Related paper: Open Information Extraction from the Web
Focus paper: Unsupervised Ontology Induction from Text
The related paper I read introduces a new extraction paradigm called Open Information Extraction (OIE). In this paradigm, the system passes over the corpus a single time and is able to extract a sufficient number of relations. The system requires no human input but automatically discovers and stores relations of interest, independent of domain. Open IE operates without knowing relations a priori, where standard IE systems only operate on relations given to it a priori by the user.
As for experiments and evaluation, the paper uses a fully implemented OIE system called TextRunner, which, when compared to the state-of-the-art KnowItAll web extraction system, has a noticeably lower error rate and significantly improved performance while maintaining a similar accuracy rate.

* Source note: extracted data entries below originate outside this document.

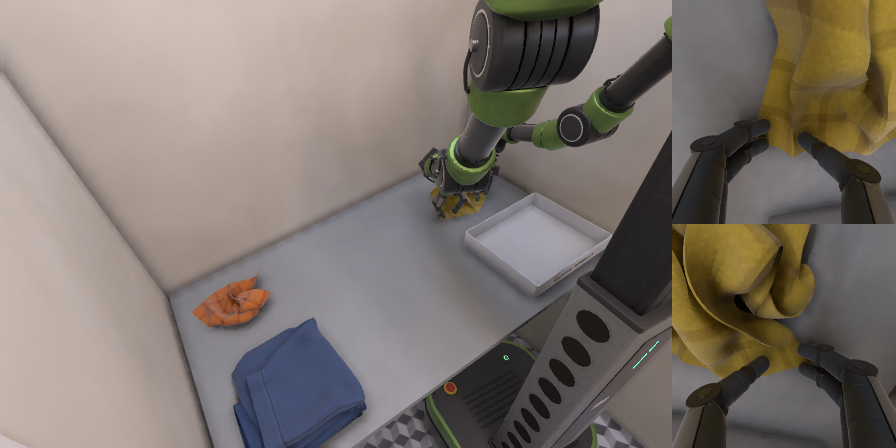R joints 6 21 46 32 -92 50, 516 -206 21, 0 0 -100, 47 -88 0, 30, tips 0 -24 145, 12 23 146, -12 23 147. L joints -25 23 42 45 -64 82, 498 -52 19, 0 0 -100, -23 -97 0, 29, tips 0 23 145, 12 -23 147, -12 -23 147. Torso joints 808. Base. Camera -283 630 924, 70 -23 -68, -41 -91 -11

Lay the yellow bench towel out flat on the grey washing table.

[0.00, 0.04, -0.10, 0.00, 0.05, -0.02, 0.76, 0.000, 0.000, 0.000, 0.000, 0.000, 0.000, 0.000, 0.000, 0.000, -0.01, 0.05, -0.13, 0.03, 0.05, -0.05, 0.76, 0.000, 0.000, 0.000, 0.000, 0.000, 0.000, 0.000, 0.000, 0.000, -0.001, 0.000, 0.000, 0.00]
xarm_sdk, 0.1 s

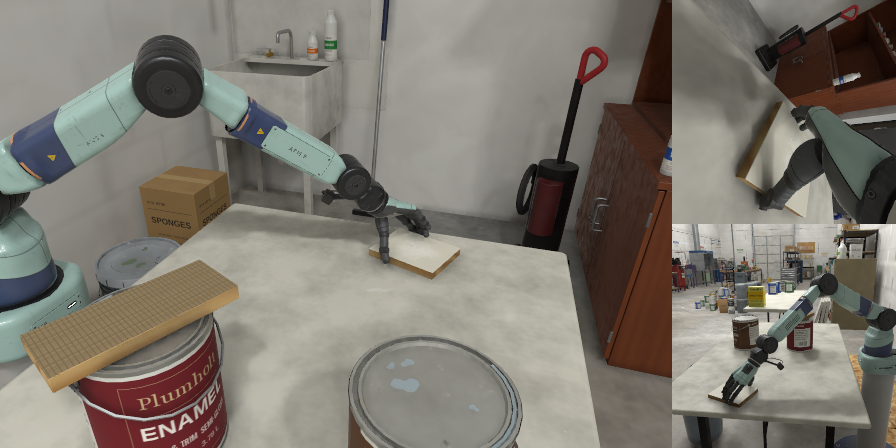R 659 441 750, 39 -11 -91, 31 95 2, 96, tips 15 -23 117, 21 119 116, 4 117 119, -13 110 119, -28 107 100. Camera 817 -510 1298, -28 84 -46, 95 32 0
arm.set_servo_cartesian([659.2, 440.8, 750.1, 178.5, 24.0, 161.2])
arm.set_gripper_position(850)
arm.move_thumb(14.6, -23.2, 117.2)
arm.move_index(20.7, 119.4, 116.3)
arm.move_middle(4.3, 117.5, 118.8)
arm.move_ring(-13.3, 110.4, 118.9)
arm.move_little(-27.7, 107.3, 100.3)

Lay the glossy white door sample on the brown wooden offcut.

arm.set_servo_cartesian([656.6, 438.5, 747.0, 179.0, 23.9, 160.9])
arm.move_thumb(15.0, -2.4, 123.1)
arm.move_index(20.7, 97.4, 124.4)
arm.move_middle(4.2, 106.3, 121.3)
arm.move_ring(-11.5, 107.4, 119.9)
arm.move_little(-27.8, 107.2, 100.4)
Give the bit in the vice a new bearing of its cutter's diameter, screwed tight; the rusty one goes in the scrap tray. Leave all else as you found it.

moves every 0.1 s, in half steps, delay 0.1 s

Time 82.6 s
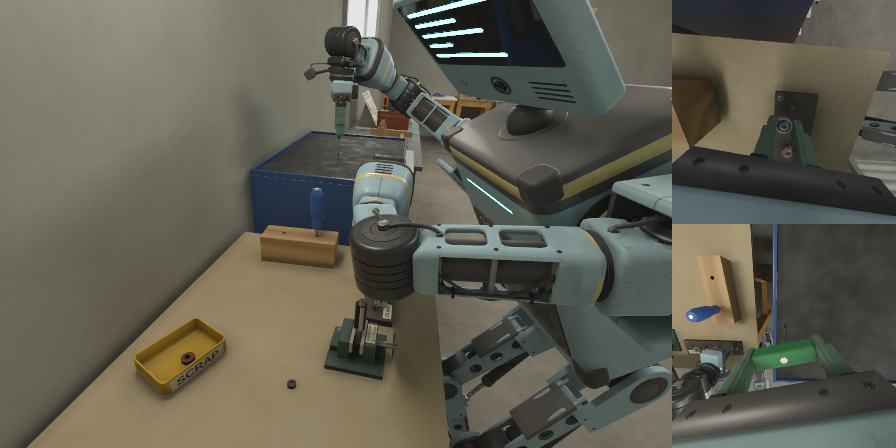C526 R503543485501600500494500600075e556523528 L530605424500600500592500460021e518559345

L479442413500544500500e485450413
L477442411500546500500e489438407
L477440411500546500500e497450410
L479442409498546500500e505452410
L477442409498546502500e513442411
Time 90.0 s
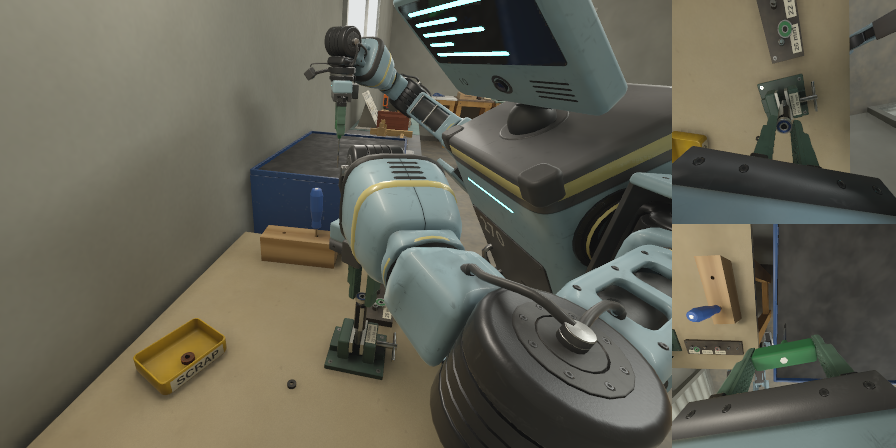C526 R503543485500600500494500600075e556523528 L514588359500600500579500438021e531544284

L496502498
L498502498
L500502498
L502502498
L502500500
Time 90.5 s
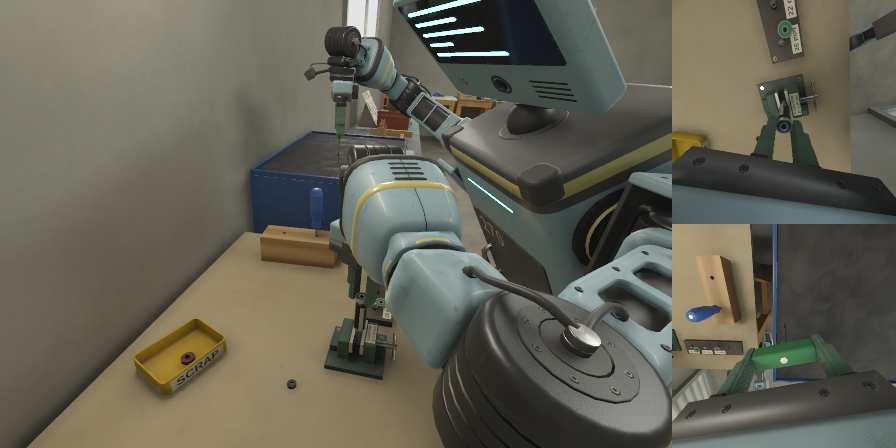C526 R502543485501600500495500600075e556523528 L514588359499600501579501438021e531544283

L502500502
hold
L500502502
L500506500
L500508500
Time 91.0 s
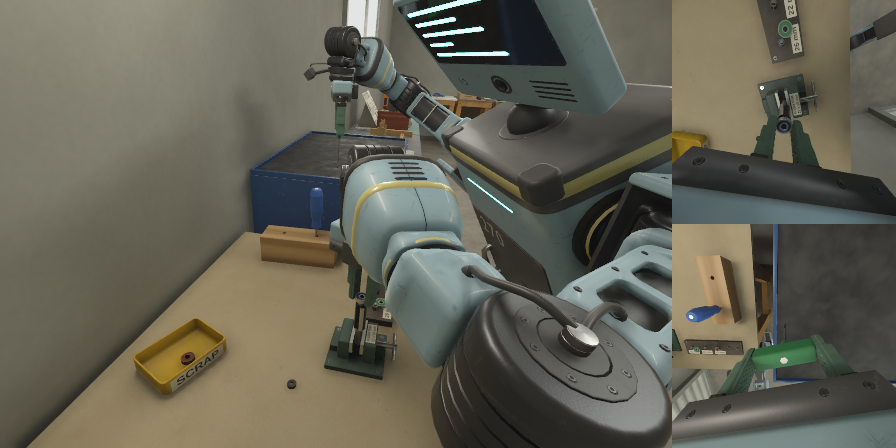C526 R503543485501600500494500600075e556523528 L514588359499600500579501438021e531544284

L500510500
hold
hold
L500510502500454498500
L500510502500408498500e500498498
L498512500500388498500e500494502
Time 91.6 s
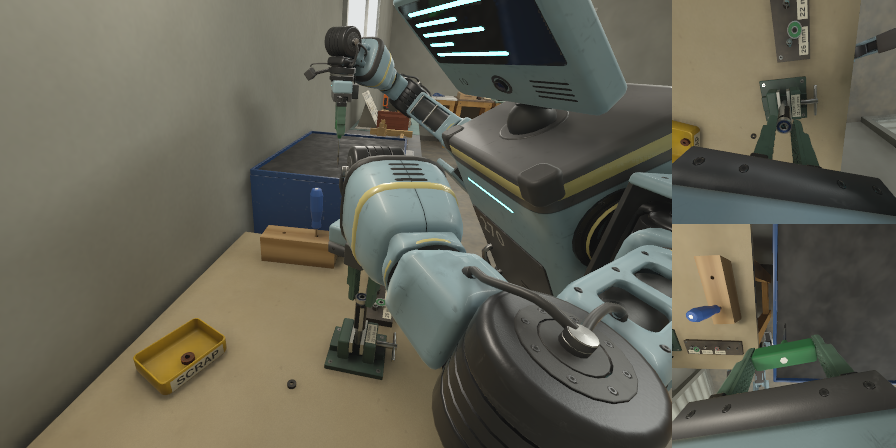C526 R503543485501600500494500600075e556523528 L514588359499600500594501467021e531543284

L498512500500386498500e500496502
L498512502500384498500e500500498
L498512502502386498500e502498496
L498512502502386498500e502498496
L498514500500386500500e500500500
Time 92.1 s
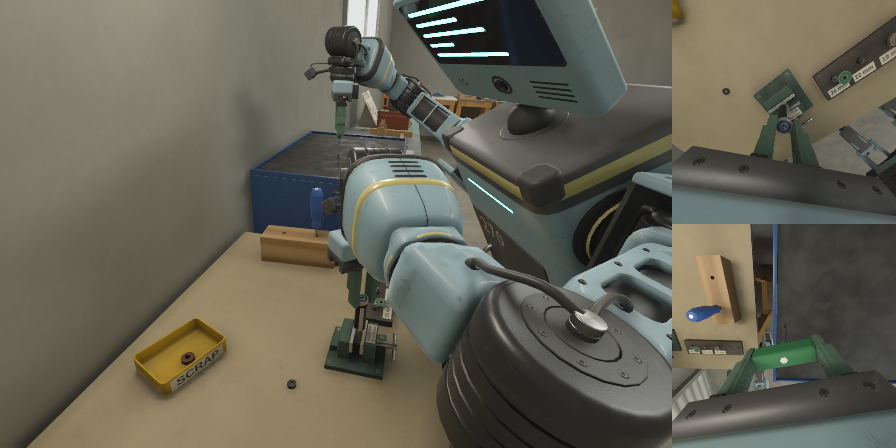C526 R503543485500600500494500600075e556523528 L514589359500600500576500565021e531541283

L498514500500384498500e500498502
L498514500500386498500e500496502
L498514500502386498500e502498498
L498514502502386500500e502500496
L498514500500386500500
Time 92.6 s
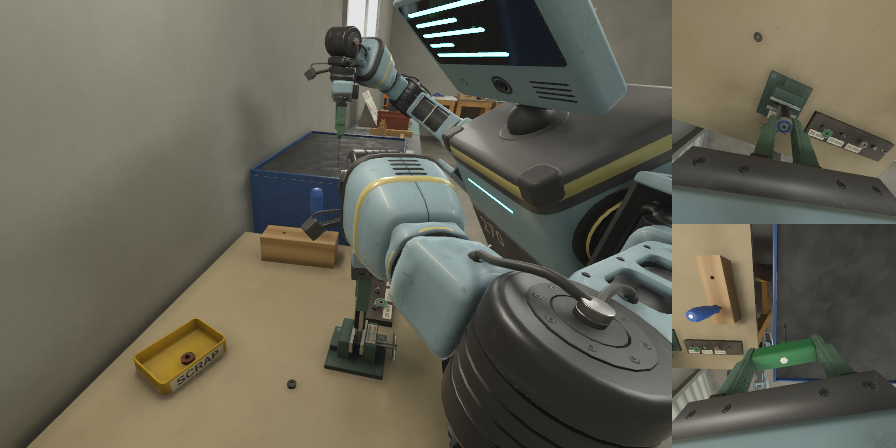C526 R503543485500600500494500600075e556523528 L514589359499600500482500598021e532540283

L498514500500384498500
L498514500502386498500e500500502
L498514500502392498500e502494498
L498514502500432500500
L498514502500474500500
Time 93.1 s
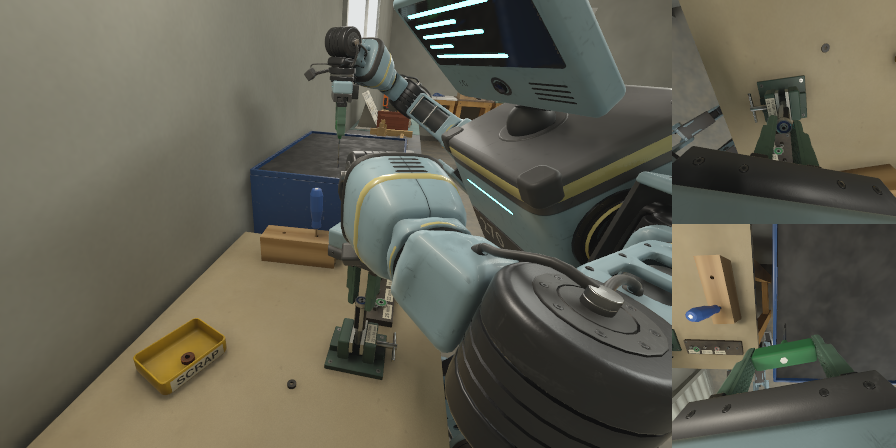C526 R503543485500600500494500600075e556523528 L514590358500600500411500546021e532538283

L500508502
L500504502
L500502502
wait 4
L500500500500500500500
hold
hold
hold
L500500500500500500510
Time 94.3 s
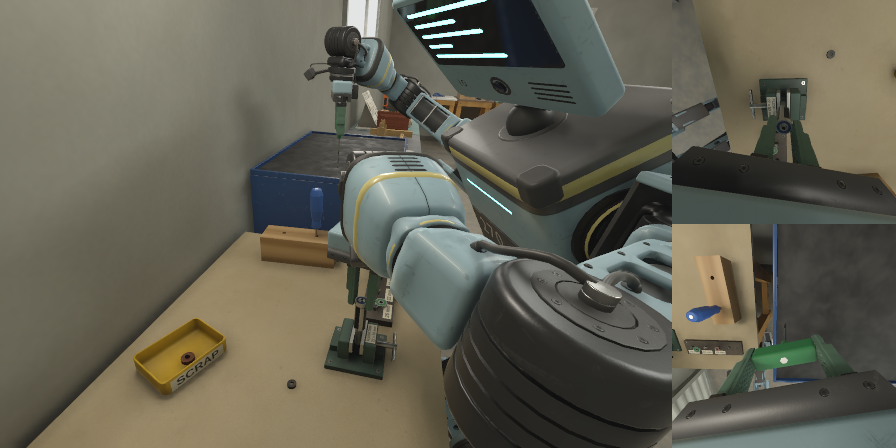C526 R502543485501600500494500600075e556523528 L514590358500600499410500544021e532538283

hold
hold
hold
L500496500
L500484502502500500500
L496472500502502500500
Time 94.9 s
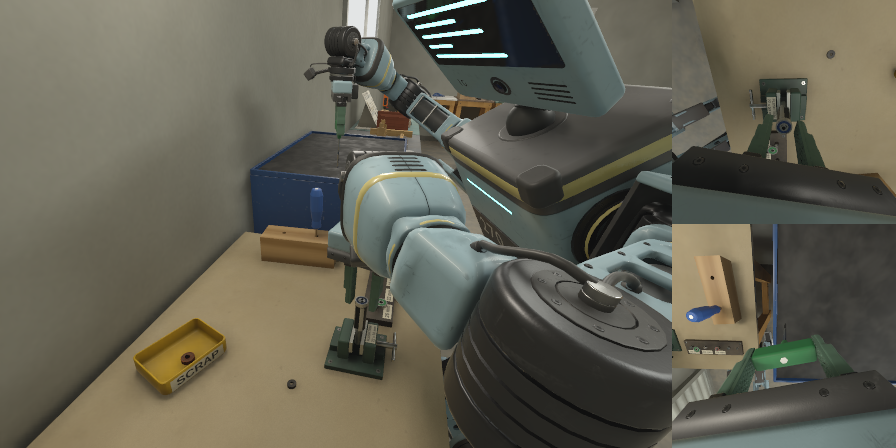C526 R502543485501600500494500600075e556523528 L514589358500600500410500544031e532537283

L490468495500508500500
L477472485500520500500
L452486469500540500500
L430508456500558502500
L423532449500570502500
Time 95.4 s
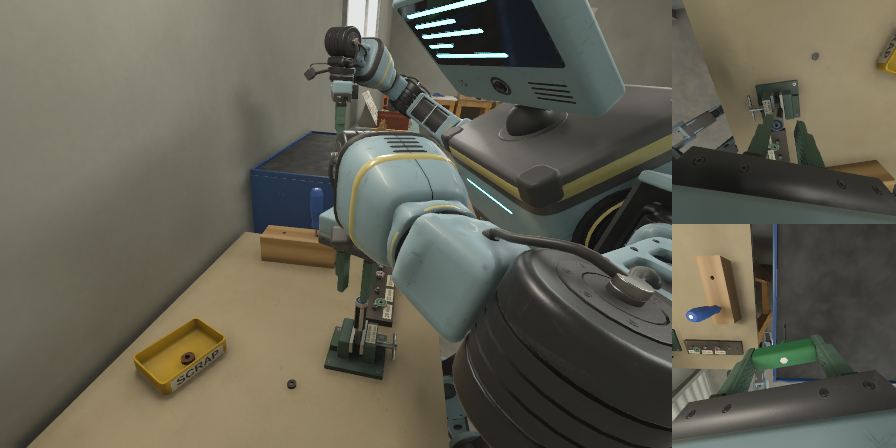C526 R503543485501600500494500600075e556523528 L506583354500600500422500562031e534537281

The basic architecture of the system consists of a single pass extractor, which passes over the entire corpus to extract tuples for all possible relations. It uses a part of speech tagger to do this. Each candidate tuple is then sent to a self-supervised learner which classifies it "trustworthy" or otherwise. Lastly there is a redundancy-based assessor that assigns a probability to each retained tuple.
Two big things about TextRunner are its performance and thus scalability. The runtime is constant in the number of relations as opposed to linear. Although it's a little hard to directly compare, TextRunner extracted all relations in about 85 CPU hours on a test run, where KnowItAll took 6.3 hours per relation.